L’insieme di iniziative in cui si sta concretizzando questa linea ha già
fatto sorgere la resistenza attiva del proletariato italiano; non a caso i tre
terreni che abbiamo indicato corrispondono ai tre principali filoni della mobilitazione
di massa.
Quindi, di fatto, è su di essi che si misura la capacità delle
forze rivoluzionarie di costruire la propria iniziativa, la propria proposta
politica, perché è su questi temi che si basa l’interesse
generale della classe in questa congiuntura.
L’ “interesse generale” della classe è un interesse
unitario, è la sintesi politica, congiunturalmente possibile, della sua
esigenza di potere.
Pensiamo infatti che esista, e possa esistere, un solo movimento di classe,
differenziato al suo interno, attraversato da durissime contraddizioni, come
quelle che oppongono reciprocamente la parte che chiamiamo movimento rivoluzionario,
la parte maggioritaria tuttora sotto la direzione revisionista, il movimento
contro la guerra, le espressioni autonome dell’antagonismo proletario,
larga parte del movimento delle donne ecc…
Un movimento variegato e multiforme, contraddittorio al suo interno, ma che
esprime nel suo complesso il livello di coscienza di classe storicamente dato.
Un movimento la cui riunificazione non può avvenire spontaneamente, ma
solo con la definizione e l’affermazione, tramite il lavoro rivoluzionario
dell’avanguardia, dell’interesse generale come programma proletario
coscientemente perseguito. In questo modo crediamo che possa essere superato
concretamente quel vizio idealista dominante in tutto il movimento rivoluzionario,
che portava a credere possibile, partendo da un corpo di tesi teorico-politiche,
intorno a cui si aggregavano ristretti settori di avanguardia, la costruzione
di un proprio movimento di massa, che doveva riprendere e applicare parole d’ordine
e discriminanti generali “elaborate” dal proprio “gruppo”.

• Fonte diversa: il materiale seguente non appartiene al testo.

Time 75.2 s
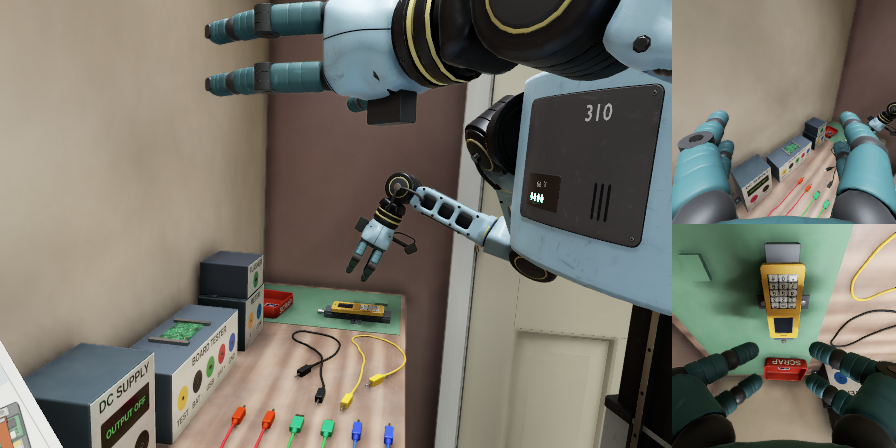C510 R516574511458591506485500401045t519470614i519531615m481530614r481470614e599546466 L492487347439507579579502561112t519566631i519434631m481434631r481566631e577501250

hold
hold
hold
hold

Invece la classe, in quanto “classe per sé”, può avere
un unico interesse generale, che sintetizza tutti gli altri, e, dal punto di
vista della tattica, si traduce in obiettivi generali congiunturalmente raggiungibili
e, dal punto di vista della strategia, si identifica, in questa fase storica,
con la conquista del potere politico.
Porsi dal punto di vista dell’interesse generale del proletariato è
l’elemento centrale che deve calibrare la tattica dell’avanguardia
comunista combattente, che deve costringerla ad attenersi ai termini reali dello
scontro.
Con tutta chiarezza perciò OGGI L’INTERESSE GENERALE DELLA CLASSE
SI IDENTIFICA CON LA SCONFITTA DEL PROGETTO POLITICO DOMINANTE DELLA BORGHESIA
IMPERIALISTA: la Ridefinizione Reazionaria del complesso della società
italiana, nel quadro dell’alleanza NATO, per accrescere la competitività
e prepararsi alla guerra.
Nella lotta contro questo progetto può e deve avvenire la costruzione
di nuove organizzazioni proletarie di massa e la costruzione del Partito Comunista
Combattente. Ambedue questi processi devono svilupparsi contemporaneamente.
Un’organizzazione proletaria di massa, senza la prospettiva strategica
reale (la conquista del potere politico) e senza la direzione del partito rivoluzionario,
clandestino e combattente, non avrebbe alcuna possibilità di successo,
sarebbe condannata a dure sconfitte o al rientro nei margini di compatibilità
definiti dalla borghesia.
Un’organizzazione combattente d’avanguardia, se non si pone all’interno
ed alla testa della resistenza attiva delle masse nelle nuove condizioni, ossia,
se non si muove per sviluppare e rafforzare movimenti di massa, generalizzando
e impiegando le lotte nelle forme di organizzazione di massa storicamente possibili,
in realtà finirebbe fuori della dinamica reale dello scontro.
In presenza di un’offensiva reazionaria e guerrafondaia, condotta dal
“partito della guerra e dell’ordine”, le discriminanti che
dividono posizioni “avanzate” e posizioni “arretrate”
nascono dal vivo dello scontro di classe. Nascono perciò dalla politica,
non dall’ideologia.
Così sono “avanzate” le proposte, le forme di lotta e di
organizzazione, gli obiettivi politici e tattici, che promuovono l’unità
del movimento di classe sull’interesse generale, che ostacolano con maggior
efficacia i progetti della borghesia, che promuovono e sviluppano l’organizzazione
autonoma della classe, che consentono la costruzione del Partito Comunista Combattente.
E’ “arretrato” ciò che va nella direzione opposta,
che provoca disgregazione, che antepone l’identità e l’interesse
particolare (di settore, di strato, di “gruppo”) all’interesse
generale del proletariato.
A questo punto diventa più chiaro perché riteniamo che costruire
l’unità del movimento rivoluzionario nel processo di costruzione
del Partito Comunista Combattente, che costruire l’unità della
classe nella lotta di opposizione alla ristrutturazione reazionaria e imperialista
della società, sia il compito fondamentale che ci sta davanti oggi.